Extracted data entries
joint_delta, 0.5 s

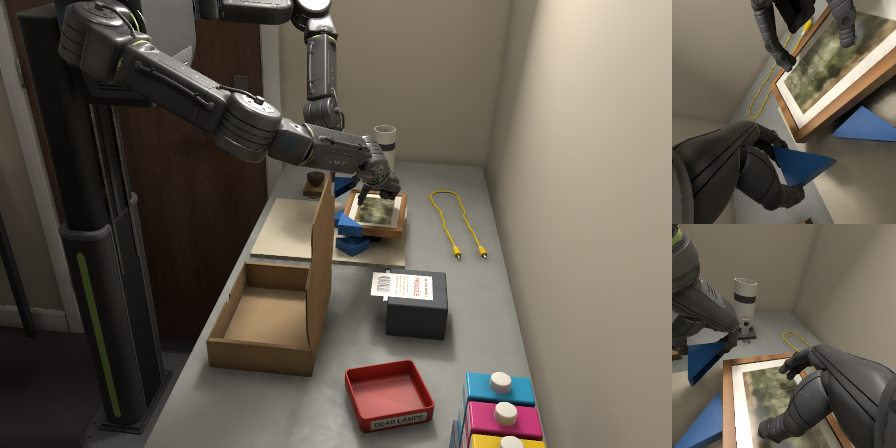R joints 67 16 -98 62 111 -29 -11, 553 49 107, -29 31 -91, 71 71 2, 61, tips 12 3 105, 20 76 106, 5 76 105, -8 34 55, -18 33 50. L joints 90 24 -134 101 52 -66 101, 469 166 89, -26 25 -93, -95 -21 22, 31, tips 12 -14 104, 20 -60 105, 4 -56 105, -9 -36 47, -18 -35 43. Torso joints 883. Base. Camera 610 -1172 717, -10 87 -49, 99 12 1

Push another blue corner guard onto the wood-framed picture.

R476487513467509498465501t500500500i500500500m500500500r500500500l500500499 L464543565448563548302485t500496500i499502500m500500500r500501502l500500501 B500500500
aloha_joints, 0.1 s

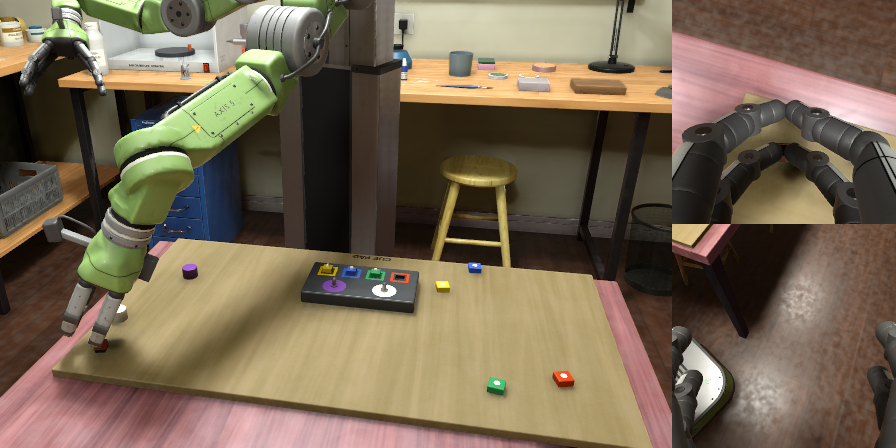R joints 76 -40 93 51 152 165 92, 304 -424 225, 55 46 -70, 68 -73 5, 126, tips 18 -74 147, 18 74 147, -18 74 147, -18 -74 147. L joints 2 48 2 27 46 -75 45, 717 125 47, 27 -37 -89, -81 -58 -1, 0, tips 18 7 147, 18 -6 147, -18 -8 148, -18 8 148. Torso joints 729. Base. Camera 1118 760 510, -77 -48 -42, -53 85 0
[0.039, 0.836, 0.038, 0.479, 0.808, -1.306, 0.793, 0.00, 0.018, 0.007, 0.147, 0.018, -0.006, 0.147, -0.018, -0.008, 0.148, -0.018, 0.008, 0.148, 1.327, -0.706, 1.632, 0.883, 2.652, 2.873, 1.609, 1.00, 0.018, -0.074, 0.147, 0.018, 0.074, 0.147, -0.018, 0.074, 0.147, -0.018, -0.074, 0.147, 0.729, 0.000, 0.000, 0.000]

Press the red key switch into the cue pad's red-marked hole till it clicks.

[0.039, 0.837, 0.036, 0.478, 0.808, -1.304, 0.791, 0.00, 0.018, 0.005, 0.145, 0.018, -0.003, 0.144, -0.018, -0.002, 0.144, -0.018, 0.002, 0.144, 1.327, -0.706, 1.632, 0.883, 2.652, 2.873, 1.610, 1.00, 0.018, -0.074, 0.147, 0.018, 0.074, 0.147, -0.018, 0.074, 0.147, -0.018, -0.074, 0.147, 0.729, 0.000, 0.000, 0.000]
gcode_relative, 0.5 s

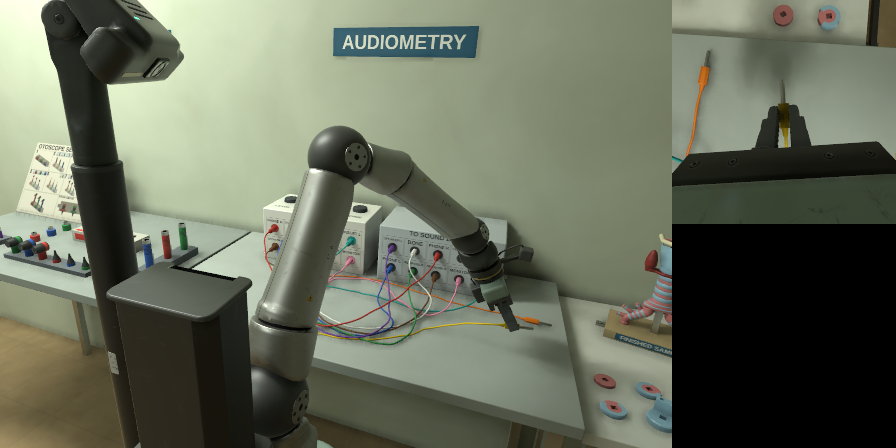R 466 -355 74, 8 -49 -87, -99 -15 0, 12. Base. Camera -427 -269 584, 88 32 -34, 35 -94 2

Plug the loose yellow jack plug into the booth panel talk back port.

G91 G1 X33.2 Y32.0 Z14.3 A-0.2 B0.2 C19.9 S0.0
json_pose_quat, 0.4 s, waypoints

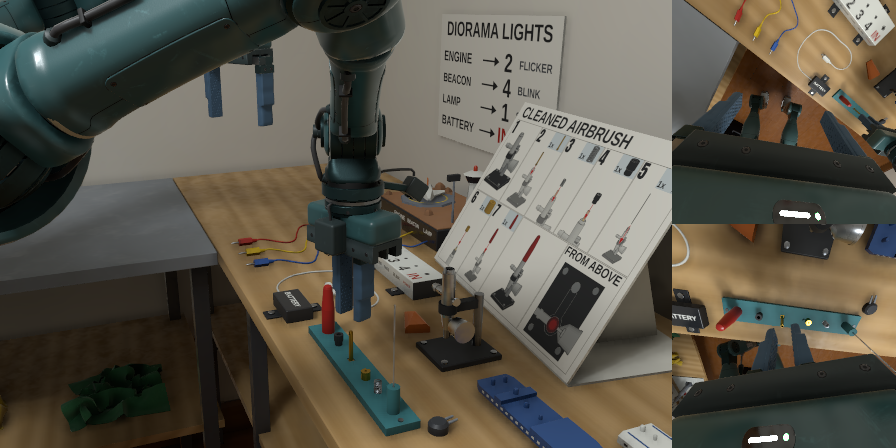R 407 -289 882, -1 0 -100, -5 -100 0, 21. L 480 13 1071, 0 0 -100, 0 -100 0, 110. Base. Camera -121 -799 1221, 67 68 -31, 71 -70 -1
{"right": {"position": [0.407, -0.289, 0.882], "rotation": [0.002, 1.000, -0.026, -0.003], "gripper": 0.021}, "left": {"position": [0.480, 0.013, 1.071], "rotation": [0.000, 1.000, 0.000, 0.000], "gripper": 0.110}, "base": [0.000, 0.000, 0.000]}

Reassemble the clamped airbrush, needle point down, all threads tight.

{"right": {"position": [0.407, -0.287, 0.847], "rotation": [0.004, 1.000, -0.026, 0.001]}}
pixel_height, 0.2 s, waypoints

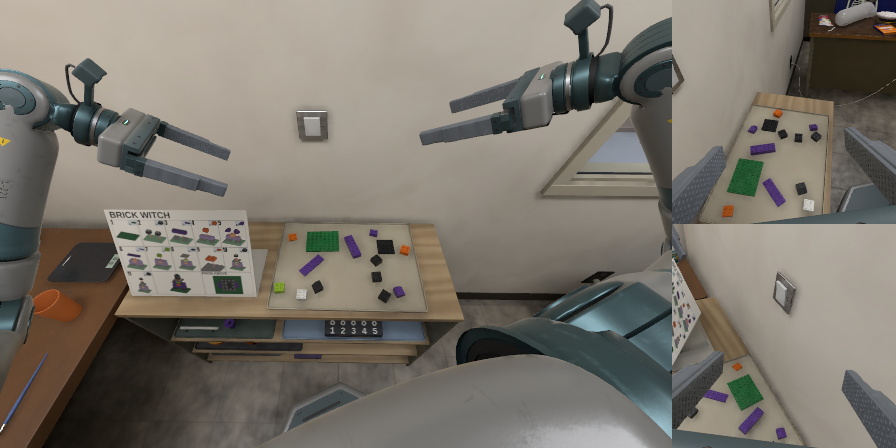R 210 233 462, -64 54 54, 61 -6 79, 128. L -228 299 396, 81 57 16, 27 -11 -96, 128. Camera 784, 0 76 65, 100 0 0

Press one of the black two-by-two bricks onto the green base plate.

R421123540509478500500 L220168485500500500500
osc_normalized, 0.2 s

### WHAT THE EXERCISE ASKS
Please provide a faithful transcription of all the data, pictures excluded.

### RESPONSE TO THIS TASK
joint_delta, 0.5 s

R joints 67 16 -98 62 111 -29 -11, 553 49 107, -29 31 -91, 71 71 2, 61, tips 12 3 105, 20 76 106, 5 76 105, -8 34 55, -18 33 50. L joints 90 24 -134 101 52 -66 101, 469 166 89, -26 25 -93, -95 -21 22, 31, tips 12 -14 104, 20 -60 105, 4 -56 105, -9 -36 47, -18 -35 43. Torso joints 883. Base. Camera 610 -1172 717, -10 87 -49, 99 12 1

Push another blue corner guard onto the wood-framed picture.

R476487513467509498465501t500500500i500500500m500500500r500500500l500500499 L464543565448563548302485t500496500i499502500m500500500r500501502l500500501 B500500500
aloha_joints, 0.1 s

R joints 76 -40 93 51 152 165 92, 304 -424 225, 55 46 -70, 68 -73 5, 126, tips 18 -74 147, 18 74 147, -18 74 147, -18 -74 147. L joints 2 48 2 27 46 -75 45, 717 125 47, 27 -37 -89, -81 -58 -1, 0, tips 18 7 147, 18 -6 147, -18 -8 148, -18 8 148. Torso joints 729. Base. Camera 1118 760 510, -77 -48 -42, -53 85 0
[0.039, 0.836, 0.038, 0.479, 0.808, -1.306, 0.793, 0.00, 0.018, 0.007, 0.147, 0.018, -0.006, 0.147, -0.018, -0.008, 0.148, -0.018, 0.008, 0.148, 1.327, -0.706, 1.632, 0.883, 2.652, 2.873, 1.609, 1.00, 0.018, -0.074, 0.147, 0.018, 0.074, 0.147, -0.018, 0.074, 0.147, -0.018, -0.074, 0.147, 0.729, 0.000, 0.000, 0.000]

Press the red key switch into the cue pad's red-marked hole till it clicks.

[0.039, 0.837, 0.036, 0.478, 0.808, -1.304, 0.791, 0.00, 0.018, 0.005, 0.145, 0.018, -0.003, 0.144, -0.018, -0.002, 0.144, -0.018, 0.002, 0.144, 1.327, -0.706, 1.632, 0.883, 2.652, 2.873, 1.610, 1.00, 0.018, -0.074, 0.147, 0.018, 0.074, 0.147, -0.018, 0.074, 0.147, -0.018, -0.074, 0.147, 0.729, 0.000, 0.000, 0.000]
gcode_relative, 0.5 s

R 466 -355 74, 8 -49 -87, -99 -15 0, 12. Base. Camera -427 -269 584, 88 32 -34, 35 -94 2

Plug the loose yellow jack plug into the booth panel talk back port.

G91 G1 X33.2 Y32.0 Z14.3 A-0.2 B0.2 C19.9 S0.0
json_pose_quat, 0.4 s, waypoints

R 407 -289 882, -1 0 -100, -5 -100 0, 21. L 480 13 1071, 0 0 -100, 0 -100 0, 110. Base. Camera -121 -799 1221, 67 68 -31, 71 -70 -1
{"right": {"position": [0.407, -0.289, 0.882], "rotation": [0.002, 1.000, -0.026, -0.003], "gripper": 0.021}, "left": {"position": [0.480, 0.013, 1.071], "rotation": [0.000, 1.000, 0.000, 0.000], "gripper": 0.110}, "base": [0.000, 0.000, 0.000]}

Reassemble the clamped airbrush, needle point down, all threads tight.

{"right": {"position": [0.407, -0.287, 0.847], "rotation": [0.004, 1.000, -0.026, 0.001]}}
pixel_height, 0.2 s, waypoints

R 210 233 462, -64 54 54, 61 -6 79, 128. L -228 299 396, 81 57 16, 27 -11 -96, 128. Camera 784, 0 76 65, 100 0 0

Press one of the black two-by-two bricks onto the green base plate.

R421123540509478500500 L220168485500500500500
osc_normalized, 0.2 s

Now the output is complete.